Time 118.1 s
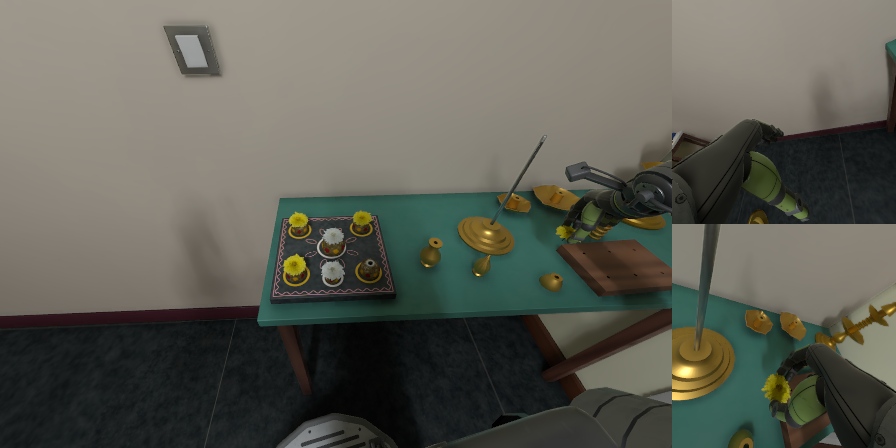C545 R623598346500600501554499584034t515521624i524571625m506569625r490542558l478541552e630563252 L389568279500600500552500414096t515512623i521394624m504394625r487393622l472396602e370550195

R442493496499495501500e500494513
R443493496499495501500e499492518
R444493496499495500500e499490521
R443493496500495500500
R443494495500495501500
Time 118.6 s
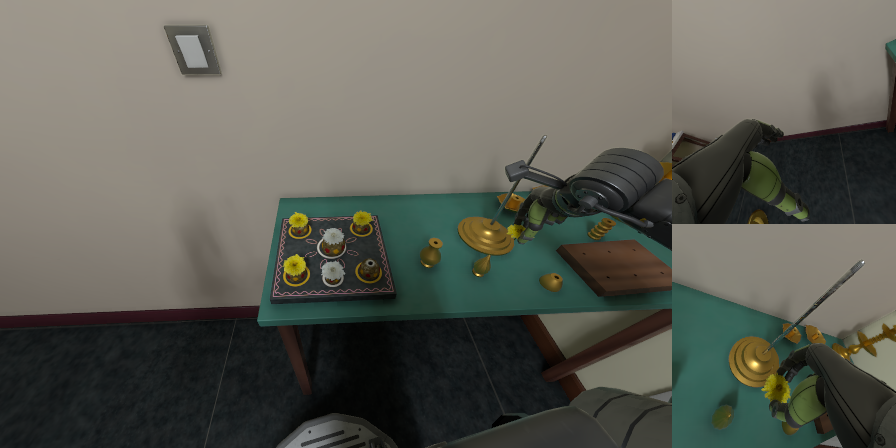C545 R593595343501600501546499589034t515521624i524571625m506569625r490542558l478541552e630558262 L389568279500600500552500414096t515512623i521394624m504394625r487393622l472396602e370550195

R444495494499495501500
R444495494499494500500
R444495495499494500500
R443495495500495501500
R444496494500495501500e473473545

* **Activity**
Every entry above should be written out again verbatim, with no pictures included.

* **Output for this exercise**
Time 118.1 s
C545 R623598346500600501554499584034t515521624i524571625m506569625r490542558l478541552e630563252 L389568279500600500552500414096t515512623i521394624m504394625r487393622l472396602e370550195

R442493496499495501500e500494513
R443493496499495501500e499492518
R444493496499495500500e499490521
R443493496500495500500
R443494495500495501500
Time 118.6 s
C545 R593595343501600501546499589034t515521624i524571625m506569625r490542558l478541552e630558262 L389568279500600500552500414096t515512623i521394624m504394625r487393622l472396602e370550195

R444495494499495501500
R444495494499494500500
R444495495499494500500
R443495495500495501500
R444496494500495501500e473473545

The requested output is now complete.